Policymakers might also consider a number of options to ease the administrative burden of CON laws. For example, they might reduce West Virginia’s fees, reduce the administrative burden of the application process, or require incumbents who unsuccessfully challenge an entrant’s CON application to pay the entrant’s legal and compliance costs. Going further, the state could follow Indiana, Louisiana, Michigan, Nebraska, and New York and no longer solicit or consider the objections of a competitor when a provider applies for a CON, given that the process is manifestly anticompetitive.

The criteria used to evaluate a CON application might also be changed. For example, a CON application should not be rejected to prevent the provision of duplicative services. Such a rejection guarantees monopoly status for the current service provider in the area, and healthcare monopolies are associated with high-cost and low-quality care. Utilization rate is another poor criterion. If an existing hospital knows that potential competitors are less likely to obtain CONs if it keeps its bed utilization rate low, then it faces an incentive to acquire more beds than it needs and ensure that many of them remain empty. This is exactly the sort of unnecessary capital expenditure that CON regulation was supposed to discourage.

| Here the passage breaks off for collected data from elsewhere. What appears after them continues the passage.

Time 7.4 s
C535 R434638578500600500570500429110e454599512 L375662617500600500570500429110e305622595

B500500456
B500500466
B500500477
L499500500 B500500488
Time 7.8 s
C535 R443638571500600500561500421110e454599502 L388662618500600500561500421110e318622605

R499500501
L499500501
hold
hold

In addition, the state might raise the $5.6 million monetary threshold for investments that necessitate a CON. It might bar those with a financial interest in incumbent providers from serving on the board of the West Virginia Health Care Authority. It might also require the board to seek input from parties without financial interest in the outcome or from parties dedicated to the preservation of market competition and patient outcomes, such as patient health advocates, economists, or antitrust authorities at the FTC.

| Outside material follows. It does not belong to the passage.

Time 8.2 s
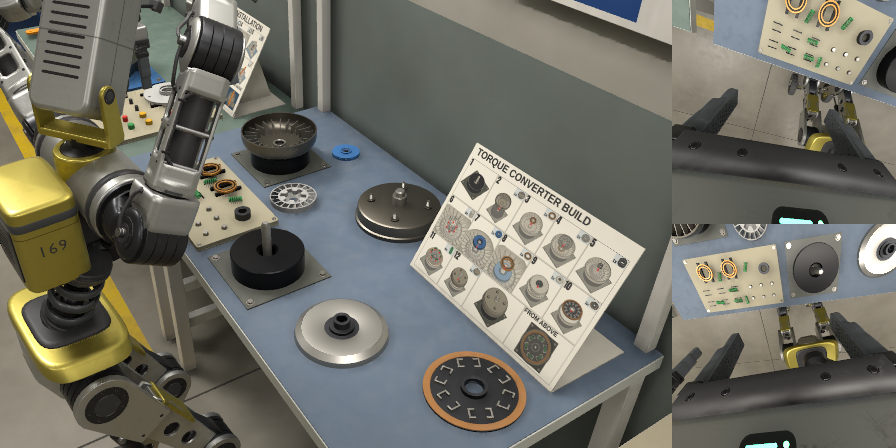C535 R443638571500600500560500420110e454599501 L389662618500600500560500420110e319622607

Finally, policymakers might consider a number of options that would increase the transparency of the CON program and make legislative oversight easier. One option would be to require the board to regularly disclose the CON approval rate. The regulator could also be required to report the share of applications opposed by incumbent providers as well as the different approval rates for opposed and unopposed applications.

The regulator could also be required to ask applicants to estimate their costs of applying for a CON and then regularly report these numbers to the public. And finally, the regulator could be required to follow up with denied applicants to evaluate how the denial has affected their provision of services.


Given the substantial evidence that CON regulations do not achieve their stated goals, one may wonder why these rules continue to exist in so much of the country. The explanation seems to lie in the special-interest theory of regulation. Specifically, CON regulations perform a valuable function for incumbent providers of healthcare services by limiting their exposure to new competition. Researchers find greater market concentration in CON law states than in non-CON law states. Moreover, the average provider in a CON law state has a significantly higher volume of patients. Provider profits fall in states that remove CON laws (though profits recover after a few years). These facts, combined with the fierce opposition to deregulation by industry insiders, suggest that the rules do indeed protect incumbents’ profits. Furthermore, political donations have been shown to increase the odds that a CON request will be granted, so the rules may invite corrupt quid pro quos.

Whereas patients and payers are harmed by the regulation, hospital executives benefit from it. Researchers find that urban hospital CEO pay is over $90,000 higher in CON law states than in non-CON law states.

These aspects of CON regulation are why economists as well as antitrust authorities have long believed that these regulations are anticompetitive and harmful to consumers.